O princípio da igualdade fiscal e da proporcionalidade, na situação concreta, não estão, a nosso ver, a ser violados. Desde logo porque o valor escolhido pelo legislador abrange apenas prédios de valor manifestamente elevado, e revelam uma elevada capacidade contributiva; por outro lado, o comproprietário paga apenas o imposto correspondente à sua quota-parte do prédio, estando assim assegurado que contribua para o pagamento do imposto apenas na medida em que detém os seus direitos sobre o imóvel considerado luxuoso. 
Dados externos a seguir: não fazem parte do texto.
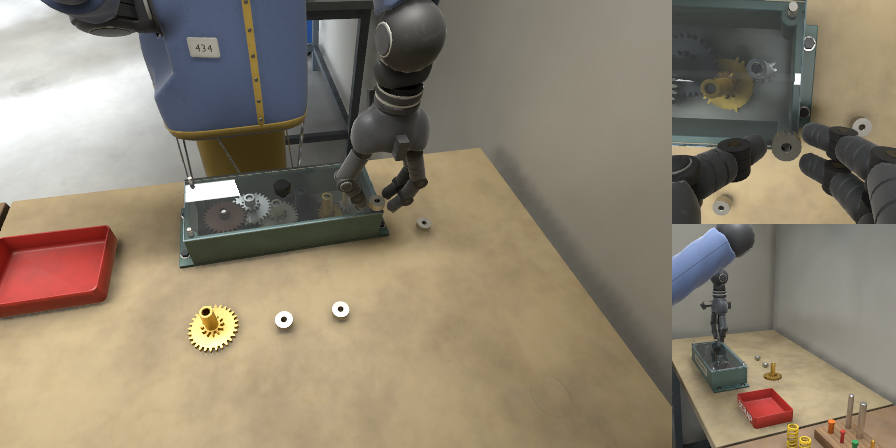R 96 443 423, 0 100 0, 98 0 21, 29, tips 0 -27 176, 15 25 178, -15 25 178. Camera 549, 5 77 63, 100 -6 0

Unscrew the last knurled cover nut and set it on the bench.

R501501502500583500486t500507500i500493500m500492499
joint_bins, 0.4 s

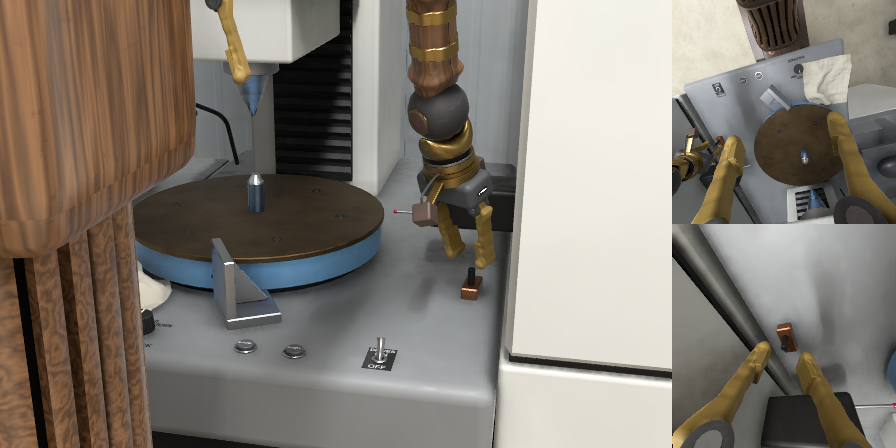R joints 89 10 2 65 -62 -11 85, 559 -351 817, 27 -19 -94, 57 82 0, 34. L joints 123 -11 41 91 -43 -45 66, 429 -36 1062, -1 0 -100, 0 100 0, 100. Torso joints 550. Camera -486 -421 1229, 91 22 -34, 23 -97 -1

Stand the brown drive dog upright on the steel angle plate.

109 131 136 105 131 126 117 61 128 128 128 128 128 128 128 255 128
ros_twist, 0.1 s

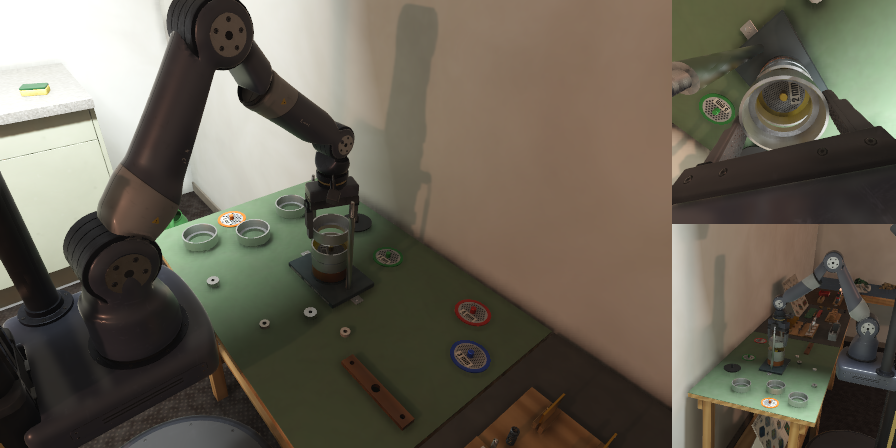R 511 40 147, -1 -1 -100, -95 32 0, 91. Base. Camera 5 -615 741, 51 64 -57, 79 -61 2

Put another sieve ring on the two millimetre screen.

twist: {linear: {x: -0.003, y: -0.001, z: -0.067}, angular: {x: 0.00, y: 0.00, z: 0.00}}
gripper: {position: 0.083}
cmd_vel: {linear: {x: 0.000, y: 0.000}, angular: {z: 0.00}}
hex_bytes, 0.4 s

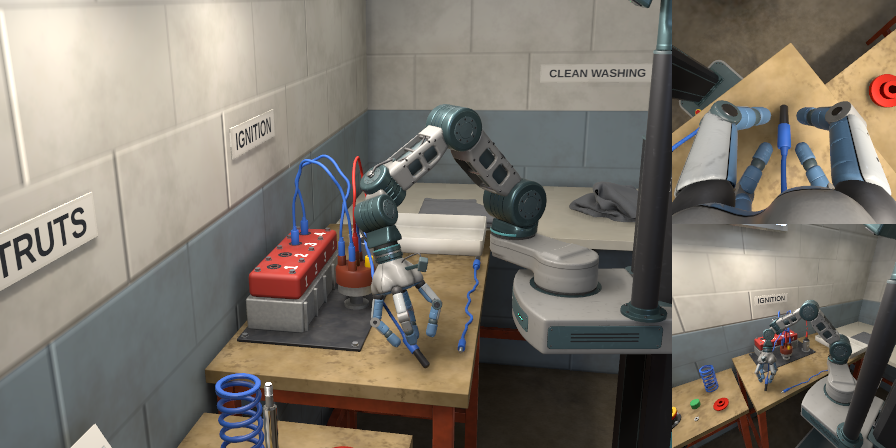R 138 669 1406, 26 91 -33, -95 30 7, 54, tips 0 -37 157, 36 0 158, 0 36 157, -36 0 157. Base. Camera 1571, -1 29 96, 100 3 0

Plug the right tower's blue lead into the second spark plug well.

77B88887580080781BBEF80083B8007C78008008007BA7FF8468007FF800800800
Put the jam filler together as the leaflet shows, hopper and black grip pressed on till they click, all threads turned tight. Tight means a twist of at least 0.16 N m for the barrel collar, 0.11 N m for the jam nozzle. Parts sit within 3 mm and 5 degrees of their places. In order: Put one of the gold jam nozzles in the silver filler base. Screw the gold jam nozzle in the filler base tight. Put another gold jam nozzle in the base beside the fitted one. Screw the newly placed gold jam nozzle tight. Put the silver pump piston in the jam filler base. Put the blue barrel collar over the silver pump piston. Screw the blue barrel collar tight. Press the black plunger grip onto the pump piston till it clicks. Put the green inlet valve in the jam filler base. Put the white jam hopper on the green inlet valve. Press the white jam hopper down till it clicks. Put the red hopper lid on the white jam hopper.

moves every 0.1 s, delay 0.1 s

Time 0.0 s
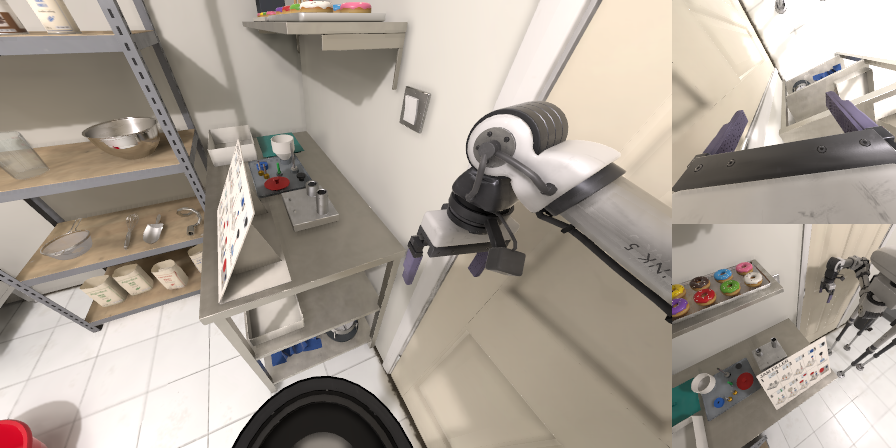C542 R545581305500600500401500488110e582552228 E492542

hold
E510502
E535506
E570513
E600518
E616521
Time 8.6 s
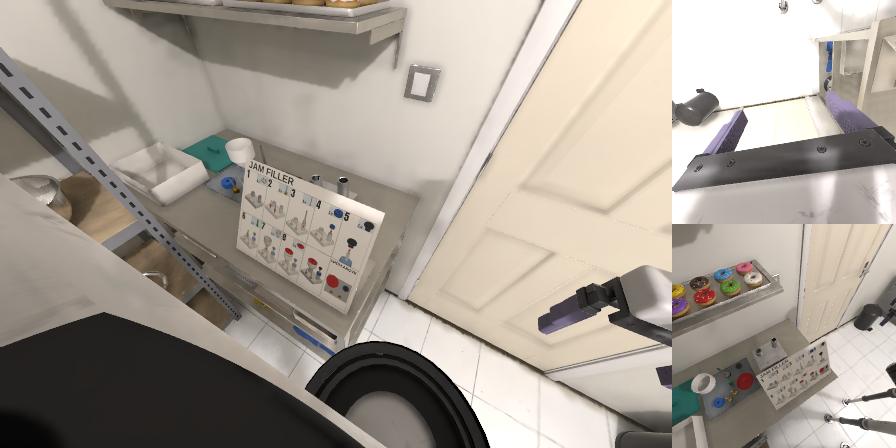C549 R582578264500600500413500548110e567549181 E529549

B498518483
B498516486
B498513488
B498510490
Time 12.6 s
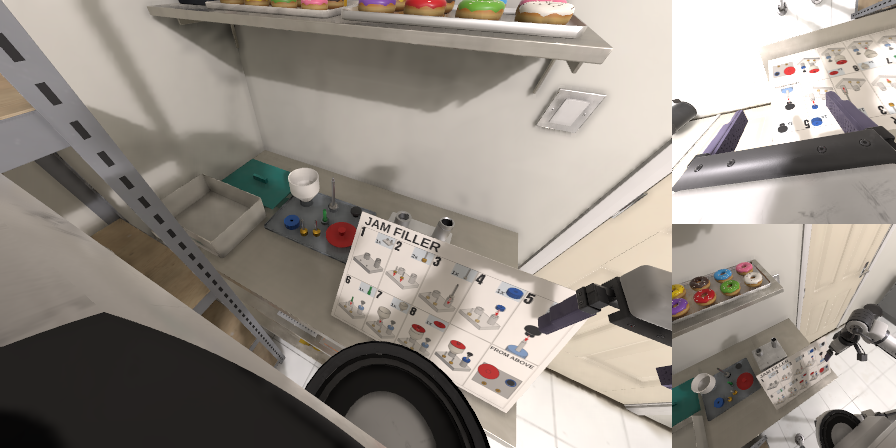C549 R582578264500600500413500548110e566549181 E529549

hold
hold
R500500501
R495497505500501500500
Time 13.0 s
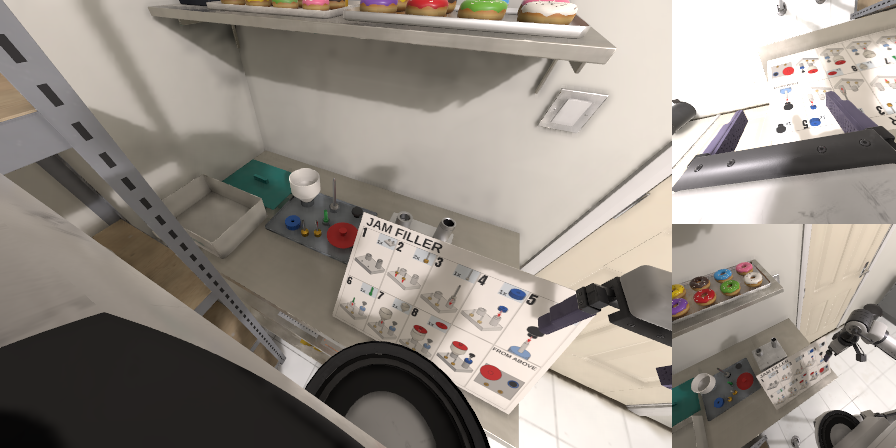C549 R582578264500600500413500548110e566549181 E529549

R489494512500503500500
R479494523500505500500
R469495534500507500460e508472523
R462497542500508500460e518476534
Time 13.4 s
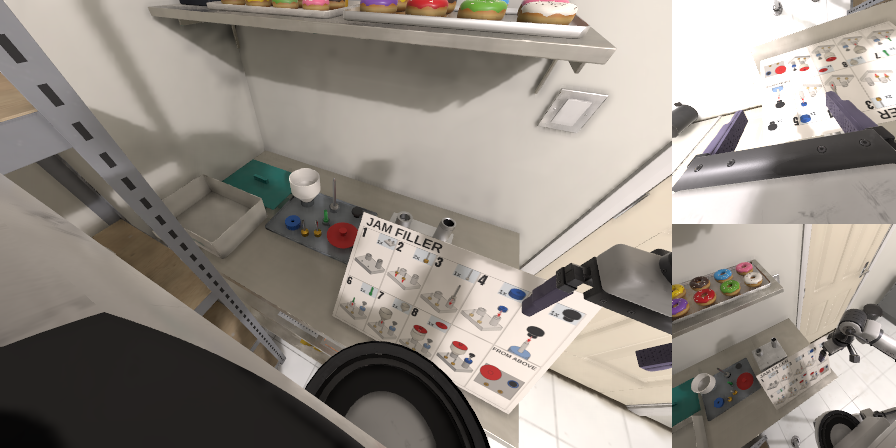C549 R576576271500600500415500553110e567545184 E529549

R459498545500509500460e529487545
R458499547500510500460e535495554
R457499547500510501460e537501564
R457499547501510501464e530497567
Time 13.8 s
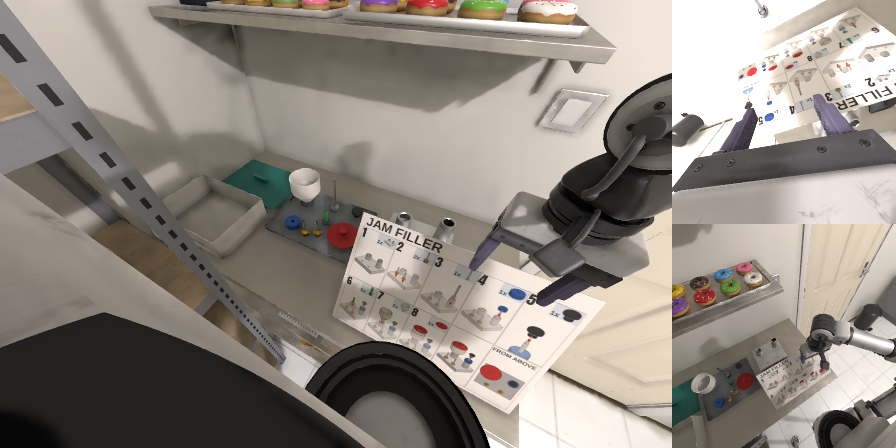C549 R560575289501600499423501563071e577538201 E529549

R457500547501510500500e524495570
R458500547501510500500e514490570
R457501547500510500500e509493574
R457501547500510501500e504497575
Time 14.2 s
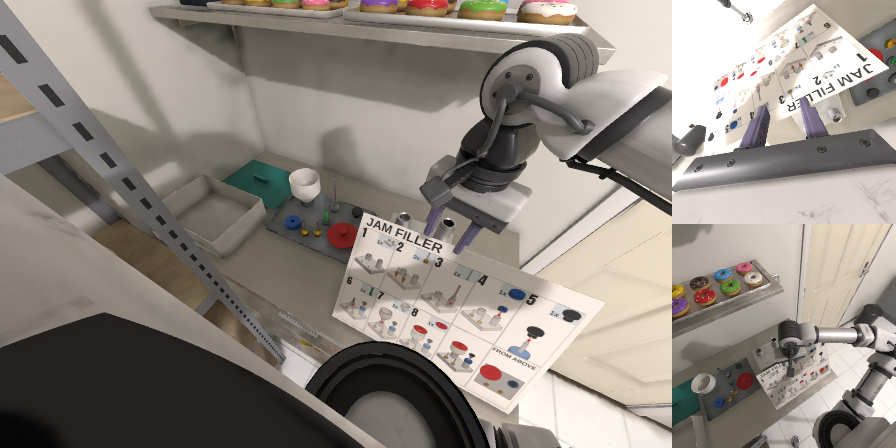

Finalmente, os princípios da igualdade e da proporcionalidade têm de ser compatibilizados com o dever fundamental de pagar impostos, com o princípio da equidade social e com o da justiça fiscal, sendo legítimo aos Estados, com respeito pelo princípio da legalidade, a criação de impostos para prossecução dos fins de interesse comum. 

Acresce que, nas várias decisões proferidas pelo CAAD sobre a verba 28.1 TGIS (como as proferidas nos processos 218/2013-T e 132/2013-T), as situações em que se considerou haver violação do princípio da igualdade abrangem situações que não se identificam com a situação dos presentes autos (por ex.º a detenção de frações com utilização independente em prédios em propriedade vertical).

Há assim, em nosso entender, que concluir pela inexistência das alegadas inconstitucionalidades alegadas pela Requerente.

 

3.4. Quanto à eventual falta de autorização para a cobrança do Imposto de Selo.

Alega a Requerente existir falta de autorização da cobrança prevista na verba 28 TGIS na LOE 2012.

A falta de autorização da cobrança do imposto é, salvo melhor opinião, fundamento de oposição à execução, previsto no art.º 204.º, 1, a) CPPT e não de reclamação, impugnação ou pedido de pronúncia arbitral.

Assim, poderia a mesma ser invocada dentro de um processo desse tipo e não em sede de pedido de pronúncia arbitral, pelo que não conheceremos do alegado vício no presente processo.

 

3.5. Reembolso das quantias pagas e juros indemnizatórios

A Requerente pede, ainda, o reembolso da quantia paga, relativa à liquidação de Imposto de Selo em crise. E pede ainda juros indemnizatórios pelo pagamento indevido dessa liquidação.

Não sendo declarada ilegal a liquidação de Imposto de Selo, improcede o pedido de devolução da quantia paga e dos respetivos juros indemnizatórios.

 

4. Decisão

Em face do exposto, determina-se:

- julgar totalmente improcedente o pedido formulado pela Requerente quanto à legalidade da liquidações de Imposto de Selo n.º 2012 …, no valor de 2.227,71€.

 

Valor do processo:

De acordo com o disposto no artigo 315º, n.º 2, do CPC e 97º-A, n.º 1, alínea a) do CPPT e 3º, n.º 2 do Regulamento de Custas  nos Processos de Arbitragem Tributária fixa-se o valor da ação em 2.227,71 €.

 

Custas:

Nos termos do artigo 22º, n.º 4, do RJAT, e da Tabela I anexa ao Regulamento das Custas nos Processos de Arbitragem Tributária, fixa-se o montante das custas em 612,00 €, devidas pela Requerente.

Notifique.

 

Lisboa, 11 de julho de 2014.

 

Texto elaborado por computador, nos termos do artigo 138º, n.º 5 do Código do Processo Civil (CPC), aplicável por remissão do artigo 29º, n.º 1, alínea e) do Regime de Arbitragem Tributária, com versos em branco e por mim revisto.